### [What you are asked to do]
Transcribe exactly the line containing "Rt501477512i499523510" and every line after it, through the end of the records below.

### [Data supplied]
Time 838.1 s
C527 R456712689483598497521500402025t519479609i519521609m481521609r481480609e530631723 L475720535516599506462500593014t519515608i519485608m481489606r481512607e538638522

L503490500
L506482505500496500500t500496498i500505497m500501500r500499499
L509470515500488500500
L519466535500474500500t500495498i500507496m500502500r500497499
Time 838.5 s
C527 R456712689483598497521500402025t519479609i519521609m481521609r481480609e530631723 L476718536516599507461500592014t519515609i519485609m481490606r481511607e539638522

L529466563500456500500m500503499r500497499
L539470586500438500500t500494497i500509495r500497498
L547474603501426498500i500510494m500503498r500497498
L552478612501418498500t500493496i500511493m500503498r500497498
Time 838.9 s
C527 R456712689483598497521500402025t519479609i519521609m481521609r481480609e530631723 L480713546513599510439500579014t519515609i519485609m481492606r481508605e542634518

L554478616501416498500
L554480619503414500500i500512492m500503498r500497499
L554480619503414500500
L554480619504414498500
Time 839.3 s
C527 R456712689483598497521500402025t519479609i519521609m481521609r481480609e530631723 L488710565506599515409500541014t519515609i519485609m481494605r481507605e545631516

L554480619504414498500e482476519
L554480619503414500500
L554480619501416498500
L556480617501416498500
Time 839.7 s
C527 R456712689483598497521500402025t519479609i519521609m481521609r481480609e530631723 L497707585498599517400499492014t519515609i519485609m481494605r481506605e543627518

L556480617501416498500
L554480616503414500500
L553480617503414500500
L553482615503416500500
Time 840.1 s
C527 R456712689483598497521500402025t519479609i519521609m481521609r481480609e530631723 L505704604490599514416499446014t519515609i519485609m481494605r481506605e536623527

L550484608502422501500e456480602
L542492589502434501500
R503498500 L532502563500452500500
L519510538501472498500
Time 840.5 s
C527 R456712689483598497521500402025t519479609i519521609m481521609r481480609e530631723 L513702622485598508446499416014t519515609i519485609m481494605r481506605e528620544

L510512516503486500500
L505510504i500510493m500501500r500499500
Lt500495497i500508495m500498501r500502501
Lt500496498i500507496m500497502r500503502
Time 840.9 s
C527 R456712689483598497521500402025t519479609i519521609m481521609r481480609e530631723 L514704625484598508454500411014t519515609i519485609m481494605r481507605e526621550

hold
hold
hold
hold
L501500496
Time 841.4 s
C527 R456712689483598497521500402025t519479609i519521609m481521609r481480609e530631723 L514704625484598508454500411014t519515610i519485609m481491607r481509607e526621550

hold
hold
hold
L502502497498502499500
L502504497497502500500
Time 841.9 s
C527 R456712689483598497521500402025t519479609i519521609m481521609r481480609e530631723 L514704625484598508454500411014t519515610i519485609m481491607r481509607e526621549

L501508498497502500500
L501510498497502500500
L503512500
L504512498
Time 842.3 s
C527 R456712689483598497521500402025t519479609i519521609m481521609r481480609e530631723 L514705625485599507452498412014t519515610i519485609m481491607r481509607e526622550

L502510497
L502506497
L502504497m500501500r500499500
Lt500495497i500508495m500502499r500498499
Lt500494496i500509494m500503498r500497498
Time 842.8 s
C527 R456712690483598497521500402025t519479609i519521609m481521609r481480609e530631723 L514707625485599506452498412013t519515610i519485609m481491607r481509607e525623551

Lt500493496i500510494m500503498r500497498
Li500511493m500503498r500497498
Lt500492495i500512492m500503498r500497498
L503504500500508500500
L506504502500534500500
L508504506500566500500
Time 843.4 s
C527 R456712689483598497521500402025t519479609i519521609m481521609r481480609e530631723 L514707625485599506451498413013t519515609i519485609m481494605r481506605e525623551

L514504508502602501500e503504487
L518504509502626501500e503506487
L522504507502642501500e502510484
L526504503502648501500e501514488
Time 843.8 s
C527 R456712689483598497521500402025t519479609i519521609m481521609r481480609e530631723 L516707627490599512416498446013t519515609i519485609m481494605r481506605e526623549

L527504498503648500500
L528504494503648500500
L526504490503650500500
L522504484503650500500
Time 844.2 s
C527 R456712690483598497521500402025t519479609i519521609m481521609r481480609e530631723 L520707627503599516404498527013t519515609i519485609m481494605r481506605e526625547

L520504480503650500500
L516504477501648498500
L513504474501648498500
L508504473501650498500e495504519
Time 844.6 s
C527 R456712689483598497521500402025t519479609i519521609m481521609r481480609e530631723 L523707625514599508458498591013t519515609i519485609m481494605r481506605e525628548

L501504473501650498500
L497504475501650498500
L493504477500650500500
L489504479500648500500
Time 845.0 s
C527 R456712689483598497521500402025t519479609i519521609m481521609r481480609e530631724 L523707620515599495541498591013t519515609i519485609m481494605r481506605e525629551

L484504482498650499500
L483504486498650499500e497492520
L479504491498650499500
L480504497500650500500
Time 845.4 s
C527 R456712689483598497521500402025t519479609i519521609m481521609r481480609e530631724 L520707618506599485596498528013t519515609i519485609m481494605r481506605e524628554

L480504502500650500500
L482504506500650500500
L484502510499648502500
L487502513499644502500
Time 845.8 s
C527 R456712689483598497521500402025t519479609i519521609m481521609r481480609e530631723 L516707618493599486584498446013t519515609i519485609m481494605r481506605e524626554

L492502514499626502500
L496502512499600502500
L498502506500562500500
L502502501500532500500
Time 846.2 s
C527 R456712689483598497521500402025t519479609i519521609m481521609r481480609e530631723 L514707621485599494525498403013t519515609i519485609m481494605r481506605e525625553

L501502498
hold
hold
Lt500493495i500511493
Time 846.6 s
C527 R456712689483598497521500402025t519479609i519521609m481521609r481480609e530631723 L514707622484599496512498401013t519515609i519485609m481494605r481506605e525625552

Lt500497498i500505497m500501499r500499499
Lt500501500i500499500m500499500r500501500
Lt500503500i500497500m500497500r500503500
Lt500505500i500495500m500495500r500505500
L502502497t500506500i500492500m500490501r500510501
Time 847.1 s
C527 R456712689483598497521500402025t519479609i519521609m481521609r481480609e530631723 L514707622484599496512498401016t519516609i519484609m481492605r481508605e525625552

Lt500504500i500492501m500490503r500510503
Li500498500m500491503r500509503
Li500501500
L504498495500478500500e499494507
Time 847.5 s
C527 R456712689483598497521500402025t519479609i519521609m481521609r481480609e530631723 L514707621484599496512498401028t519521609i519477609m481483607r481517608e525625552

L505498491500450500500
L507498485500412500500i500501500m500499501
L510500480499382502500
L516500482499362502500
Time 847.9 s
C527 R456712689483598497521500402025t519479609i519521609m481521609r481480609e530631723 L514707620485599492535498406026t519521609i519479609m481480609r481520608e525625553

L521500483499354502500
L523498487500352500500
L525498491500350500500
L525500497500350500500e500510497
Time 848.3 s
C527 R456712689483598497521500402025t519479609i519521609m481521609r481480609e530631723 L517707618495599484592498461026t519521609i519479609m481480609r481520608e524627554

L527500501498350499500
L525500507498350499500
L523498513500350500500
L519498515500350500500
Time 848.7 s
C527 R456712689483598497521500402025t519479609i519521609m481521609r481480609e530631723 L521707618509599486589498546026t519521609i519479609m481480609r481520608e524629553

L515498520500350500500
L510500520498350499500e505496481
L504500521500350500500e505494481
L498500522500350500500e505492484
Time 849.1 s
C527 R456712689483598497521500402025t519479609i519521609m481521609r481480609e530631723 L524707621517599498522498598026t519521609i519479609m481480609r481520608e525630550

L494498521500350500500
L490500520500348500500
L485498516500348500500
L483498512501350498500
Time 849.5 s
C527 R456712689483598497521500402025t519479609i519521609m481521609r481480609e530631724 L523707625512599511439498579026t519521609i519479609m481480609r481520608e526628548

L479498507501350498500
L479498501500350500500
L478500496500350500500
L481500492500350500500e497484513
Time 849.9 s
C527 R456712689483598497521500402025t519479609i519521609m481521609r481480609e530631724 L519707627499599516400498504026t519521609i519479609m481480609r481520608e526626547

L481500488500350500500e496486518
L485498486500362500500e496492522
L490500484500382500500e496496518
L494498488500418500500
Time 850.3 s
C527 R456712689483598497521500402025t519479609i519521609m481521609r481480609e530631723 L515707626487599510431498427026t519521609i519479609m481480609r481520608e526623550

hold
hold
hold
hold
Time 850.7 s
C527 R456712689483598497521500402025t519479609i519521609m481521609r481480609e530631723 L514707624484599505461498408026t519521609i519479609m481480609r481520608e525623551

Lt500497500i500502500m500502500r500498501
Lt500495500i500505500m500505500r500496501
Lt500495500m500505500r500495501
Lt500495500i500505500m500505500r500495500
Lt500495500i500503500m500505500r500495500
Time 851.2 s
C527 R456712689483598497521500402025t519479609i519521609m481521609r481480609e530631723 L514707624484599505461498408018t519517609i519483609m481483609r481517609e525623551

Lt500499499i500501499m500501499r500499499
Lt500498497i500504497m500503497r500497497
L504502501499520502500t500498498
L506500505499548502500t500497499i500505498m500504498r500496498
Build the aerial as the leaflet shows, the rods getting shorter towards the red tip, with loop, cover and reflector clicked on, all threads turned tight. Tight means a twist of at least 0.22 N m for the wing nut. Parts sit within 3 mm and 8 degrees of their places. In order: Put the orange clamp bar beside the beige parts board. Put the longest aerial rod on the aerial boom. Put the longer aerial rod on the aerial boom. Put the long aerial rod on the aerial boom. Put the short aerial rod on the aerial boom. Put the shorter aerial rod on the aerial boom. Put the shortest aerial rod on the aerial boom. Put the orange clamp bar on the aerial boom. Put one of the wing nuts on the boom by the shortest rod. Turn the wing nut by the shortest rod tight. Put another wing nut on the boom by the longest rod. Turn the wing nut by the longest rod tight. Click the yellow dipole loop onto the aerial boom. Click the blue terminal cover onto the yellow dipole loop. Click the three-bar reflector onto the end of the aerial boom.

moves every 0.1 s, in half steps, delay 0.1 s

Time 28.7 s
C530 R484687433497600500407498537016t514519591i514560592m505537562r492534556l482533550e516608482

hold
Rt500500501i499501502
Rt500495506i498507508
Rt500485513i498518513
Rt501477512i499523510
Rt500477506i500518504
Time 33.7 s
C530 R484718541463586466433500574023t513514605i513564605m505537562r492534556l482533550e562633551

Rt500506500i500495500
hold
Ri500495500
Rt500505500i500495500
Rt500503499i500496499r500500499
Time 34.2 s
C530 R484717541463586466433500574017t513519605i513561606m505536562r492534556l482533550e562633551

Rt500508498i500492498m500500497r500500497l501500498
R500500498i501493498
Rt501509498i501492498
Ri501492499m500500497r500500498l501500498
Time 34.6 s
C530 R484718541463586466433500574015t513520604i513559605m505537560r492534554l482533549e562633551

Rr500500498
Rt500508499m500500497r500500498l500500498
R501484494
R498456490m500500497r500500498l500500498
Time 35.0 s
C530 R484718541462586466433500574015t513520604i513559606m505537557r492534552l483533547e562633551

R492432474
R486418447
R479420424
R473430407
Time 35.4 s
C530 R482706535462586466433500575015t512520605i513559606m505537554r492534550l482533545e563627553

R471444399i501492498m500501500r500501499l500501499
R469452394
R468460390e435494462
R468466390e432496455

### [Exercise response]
Rt501477512i499523510
Rt500477506i500518504
Time 33.7 s
C530 R484718541463586466433500574023t513514605i513564605m505537562r492534556l482533550e562633551

Rt500506500i500495500
hold
Ri500495500
Rt500505500i500495500
Rt500503499i500496499r500500499
Time 34.2 s
C530 R484717541463586466433500574017t513519605i513561606m505536562r492534556l482533550e562633551

Rt500508498i500492498m500500497r500500497l501500498
R500500498i501493498
Rt501509498i501492498
Ri501492499m500500497r500500498l501500498
Time 34.6 s
C530 R484718541463586466433500574015t513520604i513559605m505537560r492534554l482533549e562633551

Rr500500498
Rt500508499m500500497r500500498l500500498
R501484494
R498456490m500500497r500500498l500500498
Time 35.0 s
C530 R484718541462586466433500574015t513520604i513559606m505537557r492534552l483533547e562633551

R492432474
R486418447
R479420424
R473430407
Time 35.4 s
C530 R482706535462586466433500575015t512520605i513559606m505537554r492534550l482533545e563627553

R471444399i501492498m500501500r500501499l500501499
R469452394
R468460390e435494462
R468466390e432496455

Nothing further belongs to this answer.